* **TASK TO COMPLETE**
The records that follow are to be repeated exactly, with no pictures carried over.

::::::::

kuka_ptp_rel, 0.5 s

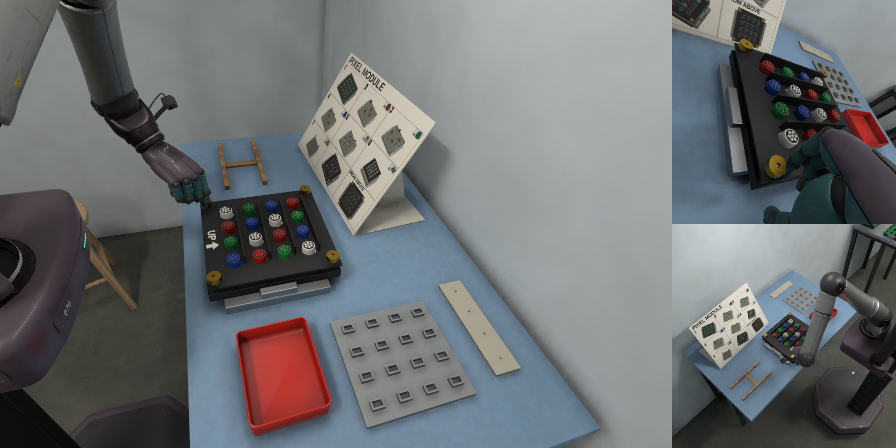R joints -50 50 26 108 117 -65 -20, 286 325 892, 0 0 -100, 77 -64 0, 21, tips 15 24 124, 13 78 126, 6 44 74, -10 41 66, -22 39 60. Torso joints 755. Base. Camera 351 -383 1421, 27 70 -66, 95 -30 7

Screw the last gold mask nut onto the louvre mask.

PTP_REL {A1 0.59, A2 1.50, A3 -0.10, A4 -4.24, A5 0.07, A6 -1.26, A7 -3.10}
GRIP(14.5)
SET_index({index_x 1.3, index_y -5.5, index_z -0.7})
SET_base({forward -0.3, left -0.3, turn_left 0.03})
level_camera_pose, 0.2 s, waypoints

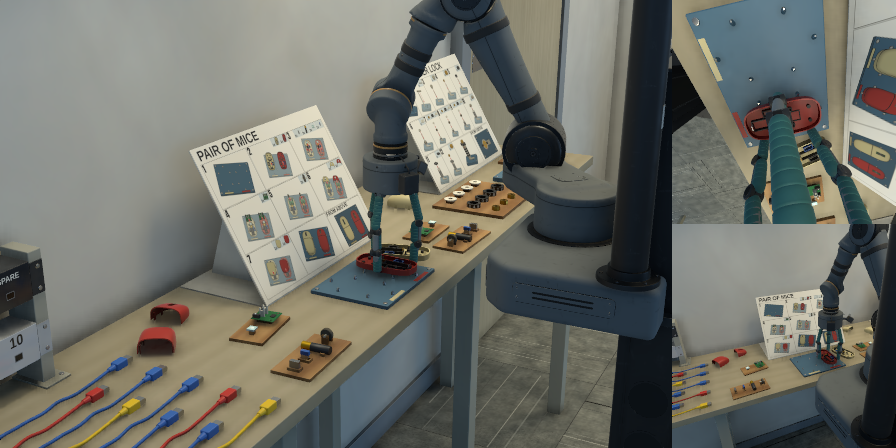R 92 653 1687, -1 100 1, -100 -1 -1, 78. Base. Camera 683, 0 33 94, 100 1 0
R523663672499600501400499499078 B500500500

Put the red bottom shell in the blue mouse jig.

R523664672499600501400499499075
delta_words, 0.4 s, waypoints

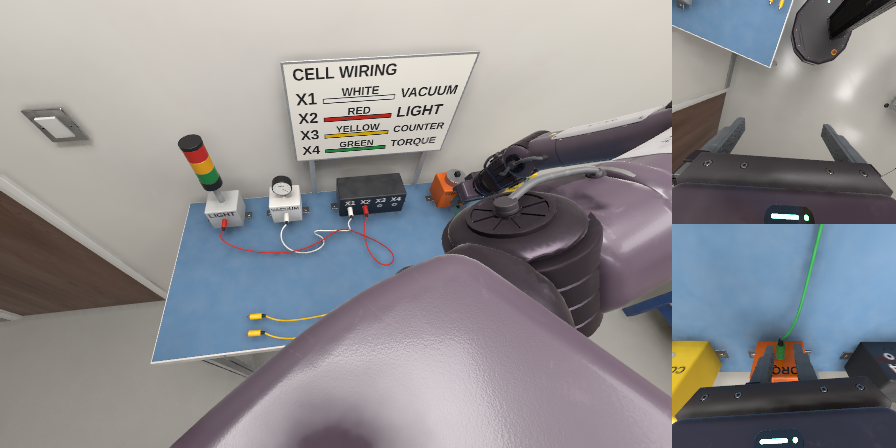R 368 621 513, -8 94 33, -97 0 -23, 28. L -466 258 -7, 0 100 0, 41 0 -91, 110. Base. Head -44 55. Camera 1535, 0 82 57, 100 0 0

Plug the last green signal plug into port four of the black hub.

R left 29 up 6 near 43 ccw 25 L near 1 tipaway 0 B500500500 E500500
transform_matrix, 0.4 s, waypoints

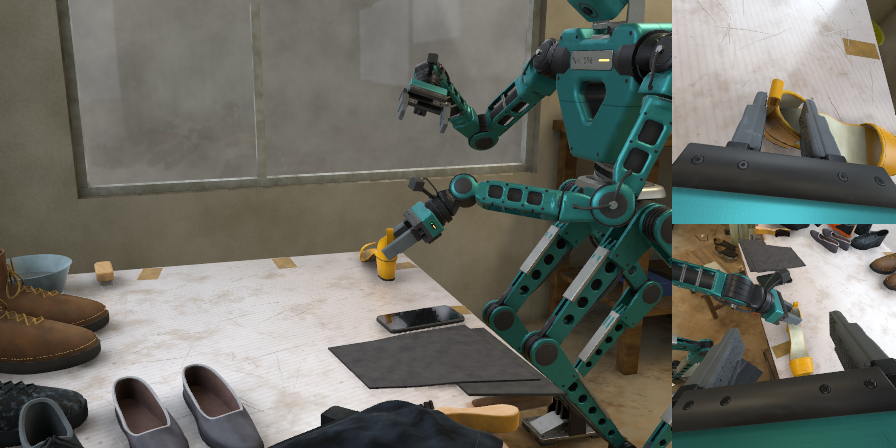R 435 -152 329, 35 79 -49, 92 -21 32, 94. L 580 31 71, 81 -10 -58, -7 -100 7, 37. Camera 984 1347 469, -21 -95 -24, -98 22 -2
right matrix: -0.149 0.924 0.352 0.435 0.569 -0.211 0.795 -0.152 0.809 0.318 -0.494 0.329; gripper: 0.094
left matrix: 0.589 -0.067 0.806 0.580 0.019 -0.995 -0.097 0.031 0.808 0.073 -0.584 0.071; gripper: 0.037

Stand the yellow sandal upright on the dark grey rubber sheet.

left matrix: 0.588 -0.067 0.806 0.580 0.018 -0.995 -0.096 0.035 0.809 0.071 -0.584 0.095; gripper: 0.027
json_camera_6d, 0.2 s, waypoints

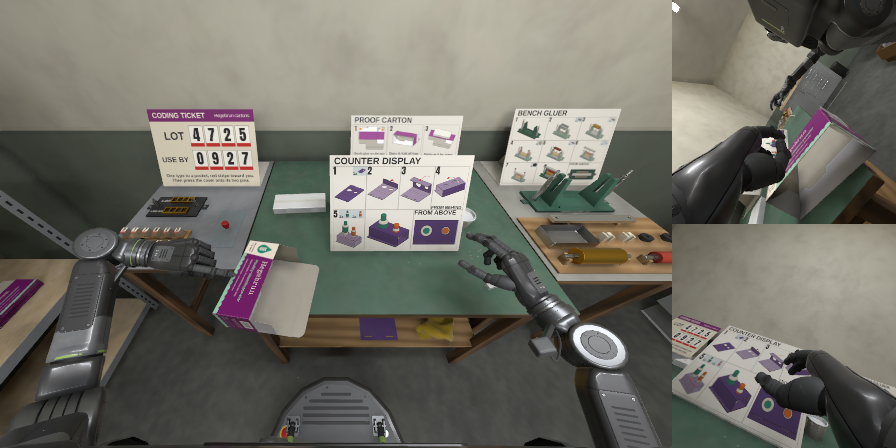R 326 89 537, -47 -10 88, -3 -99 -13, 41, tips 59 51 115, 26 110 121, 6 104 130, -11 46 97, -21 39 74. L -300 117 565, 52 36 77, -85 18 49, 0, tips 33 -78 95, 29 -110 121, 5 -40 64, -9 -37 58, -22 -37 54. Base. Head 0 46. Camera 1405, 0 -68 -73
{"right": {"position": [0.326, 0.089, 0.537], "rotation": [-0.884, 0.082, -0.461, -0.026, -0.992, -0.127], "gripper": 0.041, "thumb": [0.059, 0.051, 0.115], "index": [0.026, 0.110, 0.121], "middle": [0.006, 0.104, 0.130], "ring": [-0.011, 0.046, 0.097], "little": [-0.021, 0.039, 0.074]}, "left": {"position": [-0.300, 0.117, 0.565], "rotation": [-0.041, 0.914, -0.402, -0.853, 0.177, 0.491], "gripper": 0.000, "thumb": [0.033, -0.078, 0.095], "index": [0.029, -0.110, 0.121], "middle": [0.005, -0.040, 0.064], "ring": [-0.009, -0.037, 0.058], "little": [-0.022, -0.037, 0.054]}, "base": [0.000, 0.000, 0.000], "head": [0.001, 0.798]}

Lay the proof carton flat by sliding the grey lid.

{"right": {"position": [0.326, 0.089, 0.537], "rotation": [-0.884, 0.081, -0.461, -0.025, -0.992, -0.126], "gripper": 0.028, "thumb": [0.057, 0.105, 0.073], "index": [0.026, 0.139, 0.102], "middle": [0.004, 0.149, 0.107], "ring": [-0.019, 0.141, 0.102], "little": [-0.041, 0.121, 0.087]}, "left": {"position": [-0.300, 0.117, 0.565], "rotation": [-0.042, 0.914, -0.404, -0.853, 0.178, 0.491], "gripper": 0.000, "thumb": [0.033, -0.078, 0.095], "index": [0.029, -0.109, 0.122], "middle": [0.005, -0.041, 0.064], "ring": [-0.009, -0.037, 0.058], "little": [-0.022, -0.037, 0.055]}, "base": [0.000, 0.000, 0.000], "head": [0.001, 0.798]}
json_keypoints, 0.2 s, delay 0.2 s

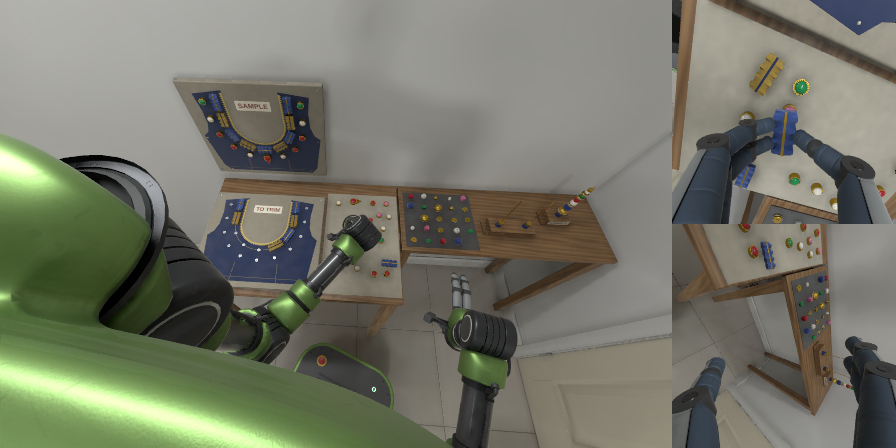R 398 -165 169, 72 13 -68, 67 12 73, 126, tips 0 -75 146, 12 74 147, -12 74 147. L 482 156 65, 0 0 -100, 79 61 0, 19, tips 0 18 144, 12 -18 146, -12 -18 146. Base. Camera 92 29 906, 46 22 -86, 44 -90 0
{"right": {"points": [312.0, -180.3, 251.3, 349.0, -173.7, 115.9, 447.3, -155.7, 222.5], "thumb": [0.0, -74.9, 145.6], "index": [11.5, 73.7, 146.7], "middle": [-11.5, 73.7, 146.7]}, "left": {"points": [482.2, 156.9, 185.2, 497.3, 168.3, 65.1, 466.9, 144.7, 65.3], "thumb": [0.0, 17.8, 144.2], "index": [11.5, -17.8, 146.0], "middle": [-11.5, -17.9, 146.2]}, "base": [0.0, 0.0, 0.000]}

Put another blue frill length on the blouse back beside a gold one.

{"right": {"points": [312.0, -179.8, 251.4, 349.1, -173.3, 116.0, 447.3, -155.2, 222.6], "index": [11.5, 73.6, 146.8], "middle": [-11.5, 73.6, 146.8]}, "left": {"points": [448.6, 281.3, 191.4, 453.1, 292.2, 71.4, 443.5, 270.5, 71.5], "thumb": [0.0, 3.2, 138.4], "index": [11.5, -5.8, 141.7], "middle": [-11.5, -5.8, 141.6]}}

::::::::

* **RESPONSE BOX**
kuka_ptp_rel, 0.5 s

R joints -50 50 26 108 117 -65 -20, 286 325 892, 0 0 -100, 77 -64 0, 21, tips 15 24 124, 13 78 126, 6 44 74, -10 41 66, -22 39 60. Torso joints 755. Base. Camera 351 -383 1421, 27 70 -66, 95 -30 7

Screw the last gold mask nut onto the louvre mask.

PTP_REL {A1 0.59, A2 1.50, A3 -0.10, A4 -4.24, A5 0.07, A6 -1.26, A7 -3.10}
GRIP(14.5)
SET_index({index_x 1.3, index_y -5.5, index_z -0.7})
SET_base({forward -0.3, left -0.3, turn_left 0.03})
level_camera_pose, 0.2 s, waypoints

R 92 653 1687, -1 100 1, -100 -1 -1, 78. Base. Camera 683, 0 33 94, 100 1 0
R523663672499600501400499499078 B500500500

Put the red bottom shell in the blue mouse jig.

R523664672499600501400499499075
delta_words, 0.4 s, waypoints

R 368 621 513, -8 94 33, -97 0 -23, 28. L -466 258 -7, 0 100 0, 41 0 -91, 110. Base. Head -44 55. Camera 1535, 0 82 57, 100 0 0

Plug the last green signal plug into port four of the black hub.

R left 29 up 6 near 43 ccw 25 L near 1 tipaway 0 B500500500 E500500
transform_matrix, 0.4 s, waypoints

R 435 -152 329, 35 79 -49, 92 -21 32, 94. L 580 31 71, 81 -10 -58, -7 -100 7, 37. Camera 984 1347 469, -21 -95 -24, -98 22 -2
right matrix: -0.149 0.924 0.352 0.435 0.569 -0.211 0.795 -0.152 0.809 0.318 -0.494 0.329; gripper: 0.094
left matrix: 0.589 -0.067 0.806 0.580 0.019 -0.995 -0.097 0.031 0.808 0.073 -0.584 0.071; gripper: 0.037

Stand the yellow sandal upright on the dark grey rubber sheet.

left matrix: 0.588 -0.067 0.806 0.580 0.018 -0.995 -0.096 0.035 0.809 0.071 -0.584 0.095; gripper: 0.027
json_camera_6d, 0.2 s, waypoints

R 326 89 537, -47 -10 88, -3 -99 -13, 41, tips 59 51 115, 26 110 121, 6 104 130, -11 46 97, -21 39 74. L -300 117 565, 52 36 77, -85 18 49, 0, tips 33 -78 95, 29 -110 121, 5 -40 64, -9 -37 58, -22 -37 54. Base. Head 0 46. Camera 1405, 0 -68 -73
{"right": {"position": [0.326, 0.089, 0.537], "rotation": [-0.884, 0.082, -0.461, -0.026, -0.992, -0.127], "gripper": 0.041, "thumb": [0.059, 0.051, 0.115], "index": [0.026, 0.110, 0.121], "middle": [0.006, 0.104, 0.130], "ring": [-0.011, 0.046, 0.097], "little": [-0.021, 0.039, 0.074]}, "left": {"position": [-0.300, 0.117, 0.565], "rotation": [-0.041, 0.914, -0.402, -0.853, 0.177, 0.491], "gripper": 0.000, "thumb": [0.033, -0.078, 0.095], "index": [0.029, -0.110, 0.121], "middle": [0.005, -0.040, 0.064], "ring": [-0.009, -0.037, 0.058], "little": [-0.022, -0.037, 0.054]}, "base": [0.000, 0.000, 0.000], "head": [0.001, 0.798]}

Lay the proof carton flat by sliding the grey lid.

{"right": {"position": [0.326, 0.089, 0.537], "rotation": [-0.884, 0.081, -0.461, -0.025, -0.992, -0.126], "gripper": 0.028, "thumb": [0.057, 0.105, 0.073], "index": [0.026, 0.139, 0.102], "middle": [0.004, 0.149, 0.107], "ring": [-0.019, 0.141, 0.102], "little": [-0.041, 0.121, 0.087]}, "left": {"position": [-0.300, 0.117, 0.565], "rotation": [-0.042, 0.914, -0.404, -0.853, 0.178, 0.491], "gripper": 0.000, "thumb": [0.033, -0.078, 0.095], "index": [0.029, -0.109, 0.122], "middle": [0.005, -0.041, 0.064], "ring": [-0.009, -0.037, 0.058], "little": [-0.022, -0.037, 0.055]}, "base": [0.000, 0.000, 0.000], "head": [0.001, 0.798]}
json_keypoints, 0.2 s, delay 0.2 s

R 398 -165 169, 72 13 -68, 67 12 73, 126, tips 0 -75 146, 12 74 147, -12 74 147. L 482 156 65, 0 0 -100, 79 61 0, 19, tips 0 18 144, 12 -18 146, -12 -18 146. Base. Camera 92 29 906, 46 22 -86, 44 -90 0
{"right": {"points": [312.0, -180.3, 251.3, 349.0, -173.7, 115.9, 447.3, -155.7, 222.5], "thumb": [0.0, -74.9, 145.6], "index": [11.5, 73.7, 146.7], "middle": [-11.5, 73.7, 146.7]}, "left": {"points": [482.2, 156.9, 185.2, 497.3, 168.3, 65.1, 466.9, 144.7, 65.3], "thumb": [0.0, 17.8, 144.2], "index": [11.5, -17.8, 146.0], "middle": [-11.5, -17.9, 146.2]}, "base": [0.0, 0.0, 0.000]}

Put another blue frill length on the blouse back beside a gold one.

{"right": {"points": [312.0, -179.8, 251.4, 349.1, -173.3, 116.0, 447.3, -155.2, 222.6], "index": [11.5, 73.6, 146.8], "middle": [-11.5, 73.6, 146.8]}, "left": {"points": [448.6, 281.3, 191.4, 453.1, 292.2, 71.4, 443.5, 270.5, 71.5], "thumb": [0.0, 3.2, 138.4], "index": [11.5, -5.8, 141.7], "middle": [-11.5, -5.8, 141.6]}}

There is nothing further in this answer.